The -affine -transform operators are actually calls to the newer +distort routine (which the older calls). This routine adds an extra pixel border around the distortion (with virtual offset (page)), to ensure that any semi-transparent edge anti-aliasing is not clipped, in the generic case.

For example if you did not just do a simple rotation, but also scaled the image by half, you will get some semi-transparent pixels around the edges, even if the original image would scale to exactly integer pixels. It also very much depends on the -interpolation and -filter settings that being used for the image resampling.

Examples of scaling and resizing images using Affine type transforms is covered in
IM Examples, Resizing of Scaling, Distort/Affine Resize - free-form resizing
http://www.imagemagick.org/Usage/resize/#distort

These examples are relevent regardless of if rotation is applied or not.

Your rotation by 90 degrees is a very VERY special case, and not a generic case. If you want perfect 90 degree rotations, then you are better off using -rotate which does not include scaling or shearing components, and as such can handles 90 degree rotations as being 'special'.

Re: Affine transformatino not accurate

Posted: 2010-04-15T19:22:04-07:00
by snibgo
It might be a good thing if the documentation http://www.imagemagick.org/script/comma ... hp?#affine mentioned this additional pixel border.

Re: Affine transformatino not accurate

Posted: 2010-04-15T19:42:06-07:00
by anthony
snibgo wrote:It might be a good thing if the documentation http://www.imagemagick.org/script/comma ... hp?#affine mentioned this additional pixel border.
What it really should say is that it is really equivalent to +distort AffineProjection, and its output is a virtual canvas with a vitural offset (posibily negative).

As I said the image size is not important to distorted images, as long as it contains all the results.

What is important is correct image content and the correct offset for placement. Remember unlike a simple image -rotate. A affine rotation as a 'origin' or 'point of rotation' and in its most simplist usage, probably rotated the image completely out of the normal 'positive' space, around a fixed origin (such as the top left corner!). Even the older 'non-distort' version of -affine -transform did this!

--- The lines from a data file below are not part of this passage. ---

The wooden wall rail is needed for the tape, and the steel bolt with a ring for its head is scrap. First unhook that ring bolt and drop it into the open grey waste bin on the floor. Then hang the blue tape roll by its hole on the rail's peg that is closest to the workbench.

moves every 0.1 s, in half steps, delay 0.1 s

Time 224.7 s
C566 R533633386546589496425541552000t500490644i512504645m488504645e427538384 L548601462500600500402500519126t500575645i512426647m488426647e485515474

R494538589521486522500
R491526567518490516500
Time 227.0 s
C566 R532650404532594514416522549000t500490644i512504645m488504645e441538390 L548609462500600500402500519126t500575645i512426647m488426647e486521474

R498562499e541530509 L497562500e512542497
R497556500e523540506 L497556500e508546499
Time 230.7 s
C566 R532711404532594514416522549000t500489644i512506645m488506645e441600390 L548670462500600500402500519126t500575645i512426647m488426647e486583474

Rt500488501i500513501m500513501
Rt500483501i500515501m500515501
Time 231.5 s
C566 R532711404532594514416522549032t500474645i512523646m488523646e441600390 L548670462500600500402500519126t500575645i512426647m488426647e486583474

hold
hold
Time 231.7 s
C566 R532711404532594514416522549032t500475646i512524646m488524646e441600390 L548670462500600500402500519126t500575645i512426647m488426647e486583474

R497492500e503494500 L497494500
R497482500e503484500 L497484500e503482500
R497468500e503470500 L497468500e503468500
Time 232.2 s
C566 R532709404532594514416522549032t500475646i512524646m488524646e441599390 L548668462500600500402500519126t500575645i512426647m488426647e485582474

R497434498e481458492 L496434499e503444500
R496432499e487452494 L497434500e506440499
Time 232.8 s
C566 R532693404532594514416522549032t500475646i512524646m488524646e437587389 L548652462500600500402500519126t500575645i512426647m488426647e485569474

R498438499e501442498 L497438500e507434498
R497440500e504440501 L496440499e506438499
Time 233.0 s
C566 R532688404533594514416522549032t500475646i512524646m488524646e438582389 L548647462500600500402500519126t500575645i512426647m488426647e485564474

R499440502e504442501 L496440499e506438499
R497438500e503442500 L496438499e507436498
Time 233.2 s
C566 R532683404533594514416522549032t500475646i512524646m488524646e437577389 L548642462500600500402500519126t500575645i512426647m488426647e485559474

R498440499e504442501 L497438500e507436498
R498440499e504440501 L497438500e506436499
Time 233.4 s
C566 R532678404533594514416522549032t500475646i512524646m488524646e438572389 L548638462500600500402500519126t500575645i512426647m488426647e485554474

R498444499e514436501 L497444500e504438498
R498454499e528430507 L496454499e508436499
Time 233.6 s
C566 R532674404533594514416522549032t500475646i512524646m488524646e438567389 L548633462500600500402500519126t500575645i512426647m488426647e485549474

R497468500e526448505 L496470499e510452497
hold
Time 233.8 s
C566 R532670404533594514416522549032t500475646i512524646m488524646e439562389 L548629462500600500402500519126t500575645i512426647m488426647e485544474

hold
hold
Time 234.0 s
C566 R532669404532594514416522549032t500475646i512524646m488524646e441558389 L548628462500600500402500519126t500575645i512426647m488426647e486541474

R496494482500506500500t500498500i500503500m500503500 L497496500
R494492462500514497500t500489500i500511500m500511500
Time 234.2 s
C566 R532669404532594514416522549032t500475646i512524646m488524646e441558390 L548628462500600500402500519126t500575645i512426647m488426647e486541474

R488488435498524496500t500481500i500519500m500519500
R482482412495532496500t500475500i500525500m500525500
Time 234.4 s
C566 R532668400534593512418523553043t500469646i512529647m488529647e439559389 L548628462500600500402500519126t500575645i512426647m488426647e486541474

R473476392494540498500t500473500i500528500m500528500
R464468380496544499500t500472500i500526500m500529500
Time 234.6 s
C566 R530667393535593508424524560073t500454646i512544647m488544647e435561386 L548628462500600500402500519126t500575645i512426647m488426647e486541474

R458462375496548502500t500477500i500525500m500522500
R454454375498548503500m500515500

You can see my older notes on using Affine Transformations in...
Affine Matrix Transforms (a separate sub-page of examples)
http://www.imagemagick.org/Usage/distorts/affine/

NOTE the heavy use of +repage to delete the virtual offsets from image results!

The only reason -affine still exists as an option is that it provides an alternative method of setting an affine distortion for the -draw command. +distort should really be used instead.